Click on the icon (three bars) in the top right-hand corner of the screen to access the materials.

What is an OER?

Open Educational Resources (OERs) are learning materials that are available in the public domain or have been licensed so they can be used freely by others. Faculty can incorporate all or a portion of these resources in their courses and may even be able to make modifications to better meet their desired learning outcomes.

Students and faculty benefit greatly from high quality OERs. Due to rising educational costs, many students cannot afford the prescribed textbook(s) and are coping by using borrowed books, copies placed on reserve in the library, “pirated” or out-of-date editions found on line, or just the PowerPoint slides and class notes provided by the instructor. In developing countries, where accessible education is so critical to economic development, buying new or even used textbooks is beyond the means of most students.  Publishing companies have responded by providing customized and electronic books at a reduced cost, but prices are still high. This is especially true for international students who have come to study in Canada in hopes of immigrating.  Many work multiple front-line jobs in the service sector to pay for their own living expenses and much higher international tuition.  Faculty who take the extra time to adopt and adapt free OERs in their courses are doing these future Canadians a great service.

What is available?

This OER contains 21 modules that can be used to teach various introductory and advanced finance management courses at both the undergraduate and graduate levels either on campus, blended, or online. Each module consists of an introduction, learning outcomes and a reading of approximately 30 pages, along with end-of-reading problems, detailed answer keys, and lecture slides. Case studies and online discussions are also included for use in evaluating students. Capital budgeting and cost of capital are normally taught at both the introductory and advanced levels, so two versions of the readings, slides, problems, and answer keys are provided for these modules.  For the module on financial planning, videos are provided that guide students through the process of preparing pro forma financial statements.
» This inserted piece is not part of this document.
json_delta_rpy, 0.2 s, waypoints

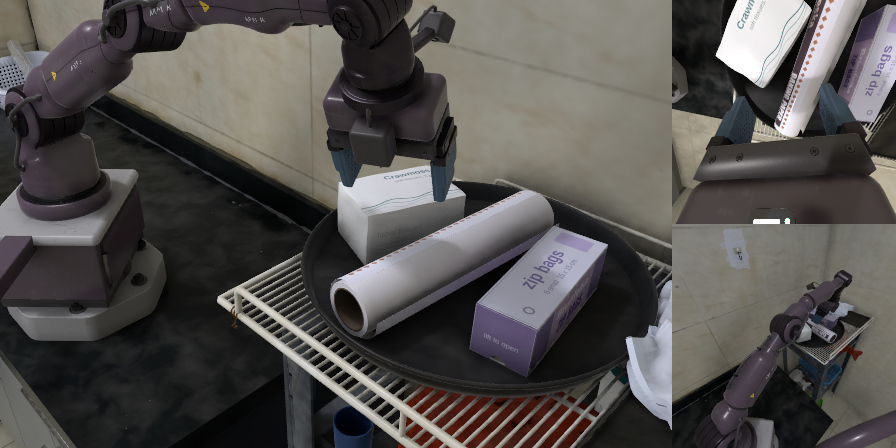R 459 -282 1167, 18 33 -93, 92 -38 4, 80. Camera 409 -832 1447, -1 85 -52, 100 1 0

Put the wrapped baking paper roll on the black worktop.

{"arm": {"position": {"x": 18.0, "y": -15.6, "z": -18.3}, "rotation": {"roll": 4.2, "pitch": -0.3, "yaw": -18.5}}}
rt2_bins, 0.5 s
Compared to typical finance textbooks, these modules provide a number of advantages besides cost. They are comprehensive and highly practical with applications relating to both small and large business enterprises. All modules are concisely written to better maintain the reader’s interest and allow them to cover more material at a faster pace. Headings, sub-headings, and bullet lists are used extensively so students can more easily follow topics and better retain important information. Finally, the end-of-chapter problems and case studies are extra challenging which teaches students how to better apply what they have learned.

Faculty are welcome to make any changes they wish to these materials before using them in their courses. Chapters are written from a Canadian perspective, but teachers from other countries are encouraged to re-write them to match their unique economic and business environments and then share them with their colleagues.
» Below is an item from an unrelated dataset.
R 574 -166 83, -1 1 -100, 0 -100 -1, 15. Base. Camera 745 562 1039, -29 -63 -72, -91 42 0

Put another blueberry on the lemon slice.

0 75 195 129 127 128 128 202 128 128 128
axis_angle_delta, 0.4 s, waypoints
At Thompson Rivers University (TRU) these educational materials are used in six courses:

FNCE 2120: Financial Management
FNCE 4110: Advanced Financial Management for Accountants
FNCE 4120: Business Valuation and Corporate Restructuring
FNCE 4130: Advanced Financial Management
BUSN 6020: Corporate Finance
BUSN 6210: Advanced Corporate Finance

Click on the icon (three bars) in the top right-hand corner of the screen to access the materials.
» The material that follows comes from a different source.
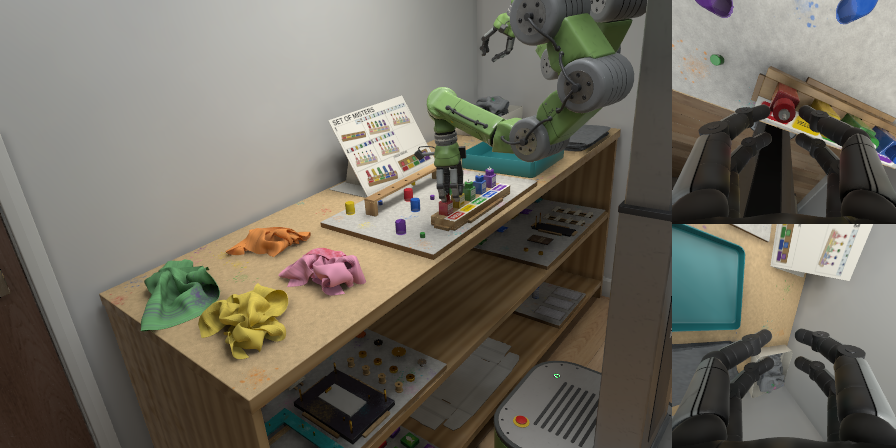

These OERs are updated annually on June 1 so users have time to incorporate the revised materials into their courses for the following academic year. Faculty are encouraged to report any errors so they can be corrected immediately.

Suggested revisions to the modules are also welcome including changes to the readings or a faculty member’s own questions and case studies. Remember any submissions made are in the public domain and editorial changes may be made.

If a faculty member or department decides to use these OERs in one or more of their courses, they are encouraged to let the author know.  Please provide a detailed description of what resources were used and in which courses. Faculty comments about their usefulness are welcome along with any feedback from students. Send all communications to Dan Thompson at dthompson@tru.ca.


Some recent student comments include:

“Dan’s textbook was awesome.”
“It seems more straightforward than other textbooks.”
“It has more simple language than the regular textbook.”
“We can really relate to the Canadian examples in his book compared to the mostly American examples in the regular text.”